Real‑world tests echo this. Medico-legal assessments have described made‑up references and imaginary studies in a significant proportion of outputs where models are not grafted onto evidence. Industry experiments with anal-o-generation (from groups like Google DeepMind and Meta) demonstrate material reductions in factal errors, but even retrieval can be overridden when incentives are structured so that they still favor the rapid, confident utters of force:Text.
The bottom line: models often know when they might be wrong—work from Anthropic and others demonstrates that language models harbor latent uncertainty signals—but our current scoring and product KPIs do not encourage making those known unknowns.
Fix the incentives: Punish confidence, reward doubt
OpenAI’s suggestion is simple: make evals uncertainty‑aware. Punish confident errors more than honest uncertainty, and award partial credit for not taking a stand or hedging when the evidence is weak. In practice, they say, that would involve replacing single accuracy numbers with metrics such as calibrated accuracy, precision at high confidence, and selective risk curves.

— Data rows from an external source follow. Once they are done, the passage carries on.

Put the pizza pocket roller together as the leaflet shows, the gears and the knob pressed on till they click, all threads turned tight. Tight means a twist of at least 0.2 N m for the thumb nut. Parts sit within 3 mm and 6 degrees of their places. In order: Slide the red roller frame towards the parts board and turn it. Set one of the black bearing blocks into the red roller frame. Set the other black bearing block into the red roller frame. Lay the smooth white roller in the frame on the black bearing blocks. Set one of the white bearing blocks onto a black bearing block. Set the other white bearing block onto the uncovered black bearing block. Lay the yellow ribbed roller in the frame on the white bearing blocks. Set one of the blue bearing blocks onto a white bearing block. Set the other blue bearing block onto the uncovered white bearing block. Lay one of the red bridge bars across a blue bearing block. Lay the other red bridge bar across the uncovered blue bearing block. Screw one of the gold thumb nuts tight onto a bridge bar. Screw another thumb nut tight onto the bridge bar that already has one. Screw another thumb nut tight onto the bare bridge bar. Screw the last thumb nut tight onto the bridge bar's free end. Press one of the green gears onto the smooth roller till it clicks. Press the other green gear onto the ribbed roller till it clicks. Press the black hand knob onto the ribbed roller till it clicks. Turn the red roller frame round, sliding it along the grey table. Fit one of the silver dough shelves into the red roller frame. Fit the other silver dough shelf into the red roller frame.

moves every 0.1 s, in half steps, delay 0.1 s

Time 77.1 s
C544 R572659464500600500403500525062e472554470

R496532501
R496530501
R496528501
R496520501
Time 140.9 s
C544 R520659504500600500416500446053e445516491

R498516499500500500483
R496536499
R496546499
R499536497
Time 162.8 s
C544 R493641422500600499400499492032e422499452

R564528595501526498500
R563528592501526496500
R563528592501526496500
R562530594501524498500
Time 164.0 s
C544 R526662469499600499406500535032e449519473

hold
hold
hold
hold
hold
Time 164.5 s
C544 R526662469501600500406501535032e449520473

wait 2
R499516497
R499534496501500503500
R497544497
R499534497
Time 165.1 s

Product metrics should follow suit. Rather than optimize for maximum “answers per query,” teams may monitor verifiability (proportion of claims with references), grounded precision (accuracy of claims supported by evidence), and safe abstention rate (cases in which the model requests tools or refrains). The NIST AI Risk Management Framework and recommendations from the UK AI Safety Institute each promote measurable uncertainty and calibration as central components of trustworthiness in AI.
There are technical levers to backstop those incentives: calibrated confidence scoring, self‑consistency and cross‑examination prompts (machinists argue against each other, rather than having only one AI argue against you), tool use at retrieval and code execution, and chain‑of‑verification (the chance to force models to check a claim against the sources before they can speak). Systems like DeepMind’s Sparrow led the way with rule‑based refusal policies; more recent enterprise deployments gate high‑risk answers behind citations or human review.
Trade‑offs and limits
Harsher penalties for overconfidence leads to higher levels of abstaining participants and reduces the response speed. Some users will find that less insightful. There’s also the danger of “excess doubt,” when models disclaim too much, especially for underrepresented topics where retrieval data is limited. Guardrails need to be domain‑aware: in creative ideation, some level of speculation is OK; in finance or in medicine, it’s not.
And incentives aren’t the only part of the picture. Errors persist when there are gaps in knowledge, ambiguous prompts, and shifts in distribution. Better data curation, sensible tool craft, and true provenance can’t be replaced by any scoring tweak. But changing incentives is a high‑leverage move that alter the way models behave here and now, not until the next moonshot.
Bottom line
Bad incentives do not conjure hallucinations out of nothing, but they make them stick. When leaderboards and KPIs reward lucky guesses and polished prose, models are forced to bluff. Flip the incentives — penalize cocksure wrongness, reward calibrated uncertainty and willingness to update, insist on proof of how you know, in the most concrete and verifiable terms — and you turn honesty from a nice‑to‑have into the winning strategy.